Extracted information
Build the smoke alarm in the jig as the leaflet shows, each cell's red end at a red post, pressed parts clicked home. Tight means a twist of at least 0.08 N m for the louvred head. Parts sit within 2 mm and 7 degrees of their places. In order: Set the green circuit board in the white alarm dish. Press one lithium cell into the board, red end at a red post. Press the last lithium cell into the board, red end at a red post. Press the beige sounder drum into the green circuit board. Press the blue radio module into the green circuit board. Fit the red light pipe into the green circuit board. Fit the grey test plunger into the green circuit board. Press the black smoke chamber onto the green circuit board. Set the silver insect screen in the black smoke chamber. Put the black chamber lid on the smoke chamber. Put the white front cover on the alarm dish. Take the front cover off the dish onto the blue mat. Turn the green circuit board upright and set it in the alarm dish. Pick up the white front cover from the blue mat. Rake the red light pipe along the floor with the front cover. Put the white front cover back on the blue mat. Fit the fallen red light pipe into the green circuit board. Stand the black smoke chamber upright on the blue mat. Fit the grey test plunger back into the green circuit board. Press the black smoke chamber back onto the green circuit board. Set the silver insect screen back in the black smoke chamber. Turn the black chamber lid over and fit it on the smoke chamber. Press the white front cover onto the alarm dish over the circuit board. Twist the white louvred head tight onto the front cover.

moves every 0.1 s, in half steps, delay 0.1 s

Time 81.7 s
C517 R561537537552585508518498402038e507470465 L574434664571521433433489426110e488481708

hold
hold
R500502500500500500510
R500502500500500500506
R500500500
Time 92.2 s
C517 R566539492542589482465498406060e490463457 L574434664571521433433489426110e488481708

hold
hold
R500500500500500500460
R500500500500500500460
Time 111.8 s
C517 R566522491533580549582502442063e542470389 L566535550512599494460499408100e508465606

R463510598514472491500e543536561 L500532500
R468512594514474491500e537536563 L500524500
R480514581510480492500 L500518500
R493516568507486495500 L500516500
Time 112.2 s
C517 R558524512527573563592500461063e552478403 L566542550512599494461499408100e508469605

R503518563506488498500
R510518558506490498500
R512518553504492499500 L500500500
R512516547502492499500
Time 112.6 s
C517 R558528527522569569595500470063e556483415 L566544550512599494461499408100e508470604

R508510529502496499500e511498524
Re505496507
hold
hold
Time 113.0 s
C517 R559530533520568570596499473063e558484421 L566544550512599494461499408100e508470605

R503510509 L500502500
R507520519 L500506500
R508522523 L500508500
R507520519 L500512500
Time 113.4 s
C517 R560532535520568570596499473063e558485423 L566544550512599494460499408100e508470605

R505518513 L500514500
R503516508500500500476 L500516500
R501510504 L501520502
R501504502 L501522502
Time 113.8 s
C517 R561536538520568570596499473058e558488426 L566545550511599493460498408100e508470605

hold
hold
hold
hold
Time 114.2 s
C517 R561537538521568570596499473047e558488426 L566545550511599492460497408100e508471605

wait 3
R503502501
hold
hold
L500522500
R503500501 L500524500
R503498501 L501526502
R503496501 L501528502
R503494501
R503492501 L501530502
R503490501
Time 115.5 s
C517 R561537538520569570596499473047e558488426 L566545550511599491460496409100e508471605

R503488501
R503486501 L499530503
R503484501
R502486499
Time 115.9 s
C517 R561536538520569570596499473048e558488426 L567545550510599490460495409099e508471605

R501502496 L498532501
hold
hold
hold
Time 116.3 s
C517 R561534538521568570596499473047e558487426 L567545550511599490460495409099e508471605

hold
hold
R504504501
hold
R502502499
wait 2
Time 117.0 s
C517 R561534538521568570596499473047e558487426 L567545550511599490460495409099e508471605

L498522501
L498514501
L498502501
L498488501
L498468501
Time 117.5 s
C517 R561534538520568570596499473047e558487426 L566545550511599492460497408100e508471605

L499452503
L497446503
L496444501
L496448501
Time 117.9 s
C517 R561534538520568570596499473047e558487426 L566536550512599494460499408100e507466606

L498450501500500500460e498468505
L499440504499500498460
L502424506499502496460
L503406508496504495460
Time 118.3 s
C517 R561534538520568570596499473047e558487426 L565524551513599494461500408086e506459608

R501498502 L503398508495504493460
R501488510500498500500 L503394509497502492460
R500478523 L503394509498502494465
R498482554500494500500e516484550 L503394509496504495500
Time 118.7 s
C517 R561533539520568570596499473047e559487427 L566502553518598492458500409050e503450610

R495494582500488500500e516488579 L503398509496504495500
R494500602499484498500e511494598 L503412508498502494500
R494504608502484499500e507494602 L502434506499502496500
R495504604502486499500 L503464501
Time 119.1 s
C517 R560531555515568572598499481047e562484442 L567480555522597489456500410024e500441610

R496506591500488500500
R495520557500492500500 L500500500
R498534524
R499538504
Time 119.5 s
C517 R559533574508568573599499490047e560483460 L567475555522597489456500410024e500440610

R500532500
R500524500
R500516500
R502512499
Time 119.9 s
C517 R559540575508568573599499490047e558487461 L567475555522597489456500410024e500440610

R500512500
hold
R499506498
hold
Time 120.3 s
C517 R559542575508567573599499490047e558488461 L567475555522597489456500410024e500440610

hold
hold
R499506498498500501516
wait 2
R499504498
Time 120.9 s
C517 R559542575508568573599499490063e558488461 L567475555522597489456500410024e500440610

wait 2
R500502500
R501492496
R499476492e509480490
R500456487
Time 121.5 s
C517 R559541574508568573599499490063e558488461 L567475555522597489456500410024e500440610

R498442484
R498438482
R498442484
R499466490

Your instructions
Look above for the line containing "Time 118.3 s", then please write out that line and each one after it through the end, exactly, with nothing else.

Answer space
Time 118.3 s
C517 R561534538520568570596499473047e558487426 L565524551513599494461500408086e506459608

R501498502 L503398508495504493460
R501488510500498500500 L503394509497502492460
R500478523 L503394509498502494465
R498482554500494500500e516484550 L503394509496504495500
Time 118.7 s
C517 R561533539520568570596499473047e559487427 L566502553518598492458500409050e503450610

R495494582500488500500e516488579 L503398509496504495500
R494500602499484498500e511494598 L503412508498502494500
R494504608502484499500e507494602 L502434506499502496500
R495504604502486499500 L503464501
Time 119.1 s
C517 R560531555515568572598499481047e562484442 L567480555522597489456500410024e500441610

R496506591500488500500
R495520557500492500500 L500500500
R498534524
R499538504
Time 119.5 s
C517 R559533574508568573599499490047e560483460 L567475555522597489456500410024e500440610

R500532500
R500524500
R500516500
R502512499
Time 119.9 s
C517 R559540575508568573599499490047e558487461 L567475555522597489456500410024e500440610

R500512500
hold
R499506498
hold
Time 120.3 s
C517 R559542575508567573599499490047e558488461 L567475555522597489456500410024e500440610

hold
hold
R499506498498500501516
wait 2
R499504498
Time 120.9 s
C517 R559542575508568573599499490063e558488461 L567475555522597489456500410024e500440610

wait 2
R500502500
R501492496
R499476492e509480490
R500456487
Time 121.5 s
C517 R559541574508568573599499490063e558488461 L567475555522597489456500410024e500440610

R498442484
R498438482
R498442484
R499466490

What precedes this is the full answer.